Hi, I am pretty new to elasticsearch, so I'm sorry if this is a trivial question. I am trying to figure out if it is possible to have a setup like this:

Machine A has a large corpus of documents. Machine B is running elasticsearch.

Machine A scans it's corpus of documents and runs the elasticsearch full-text indexing procedure on that content. Machine A sends the compact indexed version of the documents to Machine B. Machine B inserts the index provided by Machine A into it's elasticsearch instance. Machine B is now able to search for documents on Machine A and return IDs representing files from Machine A. Machine B has never seen the full content of Machine A's files.

By doing it this way I do not need to move the data around as much and I would probably save a lot of bandwidth and time.

Is this at all possible, or does Elasticsearch require the entire content to be on the same cluster/machine as is running the elasticsearch instance? I have not been able to find any information about this anywhere, possibly due to my lack of understanding.

If anyone could enlighten me on this subject that would be great! :smile:

1 Like

This is not how ES works, you need to send the complete data to it to be able to search.

Thanks for the quick reply! Is it possible to elaborate a bit?

Is this not possible because there are no APIs for it? Or is there some inherent attributes with the way the indexing is performed that requires all the content to be at the same location as where the search will be performed.

I have found that you can set "store" to "no" and "index" to "yes", so the content actually does not stick around as far as I understand (related stackoverflow: http://stackoverflow.com/questions/17103047/why-do-i-need-storeyes-in-elasticsearch). This leads me to think that the approach I am describing possibly could be done.

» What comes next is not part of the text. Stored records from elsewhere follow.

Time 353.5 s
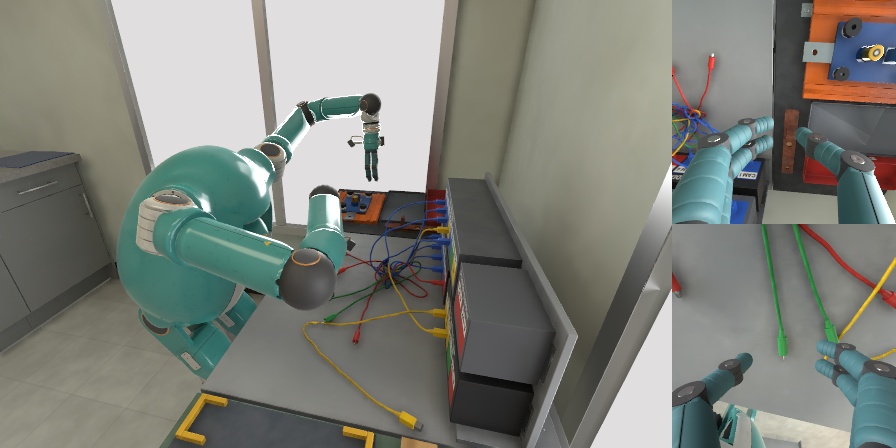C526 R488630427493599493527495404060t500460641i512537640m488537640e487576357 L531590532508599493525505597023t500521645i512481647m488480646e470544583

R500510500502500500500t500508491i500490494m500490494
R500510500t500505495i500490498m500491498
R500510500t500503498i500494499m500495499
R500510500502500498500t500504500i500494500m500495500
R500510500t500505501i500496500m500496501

But again, I am an elasticsearch noob. It is quite likely that this isn't possible to do, but I would really like to understand why. If is is as simple as "there are currently no api for it" I could maybe look into making something myself.

You still need to ship all the data over to ES for it to be indexed, irrespective of it being stored or not.

The only way to index the data on machine A would be to install ES on it. If you then wanted to move that data to machine B you can. That may say you bandwidth, but it seems like a lot of work for little return.

So, it would be possible to install ES on machine A, have that index a document, and then transfer the index of just that document to machine B? Or are you saying that this approach would have to transfer the whole ES database from machine A to machine B?

ES isn't a database. However conceptually you are right.

If you install ES on A and then index that data, you need to copy that data to B if that is where you want to query it.